Four Chibok girls escape
•Community ‘not aware’
Four of the more than 200 schoolgirls kidnapped by the militant
Islamist sect Boko Haram have escaped, raising hopes for the young ones
still held captive, according to a report.
The our source could not
independently confirm the report from the military last night. The story
was published byNew York Post online.
The Chibok community also said it was not aware of the escape by the girls.
The free girls, all between ages 16 and 18, escaped with the help of a
teenage boy prisoner, who managed to get them out of the camp, according
to Stephen Davis, a British-Australian negotiator who had tried to
bargain with the extremist Islamic group for the schoolgirls’ freedom.
The girls, guided by the setting sun, walked west for three weeks,
finally arriving in a Nigerian village, starving and traumatised.
“They were amazing — to first escape and then walk for weeks,” Davis
toldThe Timesof London. “They are the only ones that have escaped from a
Boko Haram camp.”
Davis said the girls had been told that if they fled Boko Haram, their families would be killed.

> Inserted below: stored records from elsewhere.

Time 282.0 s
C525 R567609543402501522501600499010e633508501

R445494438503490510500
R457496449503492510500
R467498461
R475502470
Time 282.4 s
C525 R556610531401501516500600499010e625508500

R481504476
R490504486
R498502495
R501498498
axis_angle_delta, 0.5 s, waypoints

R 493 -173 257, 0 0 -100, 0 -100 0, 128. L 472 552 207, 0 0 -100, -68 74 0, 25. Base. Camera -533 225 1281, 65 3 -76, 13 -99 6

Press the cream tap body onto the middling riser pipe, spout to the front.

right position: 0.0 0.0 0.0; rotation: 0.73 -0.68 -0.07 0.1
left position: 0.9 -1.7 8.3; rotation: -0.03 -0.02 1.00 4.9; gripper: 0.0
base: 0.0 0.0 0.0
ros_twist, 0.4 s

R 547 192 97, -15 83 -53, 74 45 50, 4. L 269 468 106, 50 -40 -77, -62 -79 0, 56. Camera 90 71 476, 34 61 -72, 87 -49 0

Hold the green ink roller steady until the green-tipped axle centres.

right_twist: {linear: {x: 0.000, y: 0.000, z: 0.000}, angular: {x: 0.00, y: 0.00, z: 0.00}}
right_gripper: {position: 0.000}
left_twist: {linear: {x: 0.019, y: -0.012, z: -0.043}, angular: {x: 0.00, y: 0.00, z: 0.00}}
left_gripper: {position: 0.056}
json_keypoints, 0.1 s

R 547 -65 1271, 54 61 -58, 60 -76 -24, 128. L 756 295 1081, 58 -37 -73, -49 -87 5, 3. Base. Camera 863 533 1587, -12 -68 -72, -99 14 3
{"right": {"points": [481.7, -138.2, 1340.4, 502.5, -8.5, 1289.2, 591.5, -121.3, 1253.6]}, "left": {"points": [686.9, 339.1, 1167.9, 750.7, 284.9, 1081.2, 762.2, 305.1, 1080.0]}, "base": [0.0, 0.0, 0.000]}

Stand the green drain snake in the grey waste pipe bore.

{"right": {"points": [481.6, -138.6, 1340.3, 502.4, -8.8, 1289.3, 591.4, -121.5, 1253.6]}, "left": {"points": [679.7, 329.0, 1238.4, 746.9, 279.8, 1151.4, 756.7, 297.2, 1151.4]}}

Director of Publicity Kibaku Area Development Association Dr. Manasseh
Allen, of the Chibok Community in Abuja, said last night, after making
calls, that he could not confirm the escape of the girls.
Six months
have passed since more than 200 girls were snatched from their
boarding-school dormitory in Borno State by Boko Haram operatives.
Their abduction sparked global outrage and a huge campaign calling for their rescue, partly propelled by the hashtag #BringBackOurGirls.
United States First Lady Michelle Obama issued a tweet holding a sign emblazoned with the hashtag.
Davis said several attempts to negotiate their release have fallen through.
Advocates have expressed frustration that the world has moved on.
“Even before Ebola and ISIS’s intensified activities, most of the world
that stood with #BringBackOurGirls had moved on,” Ibrahim Abdullahi,
the lawyer who started the #BringBackOurGirls campaign, said.
“But
we here in Nigeria and a few others outside haven’t moved on. We have
been persistent. We have been tweeting about it every day. We’re doing a
daily one-hour sit out in Abuja and weekly in Lagos.”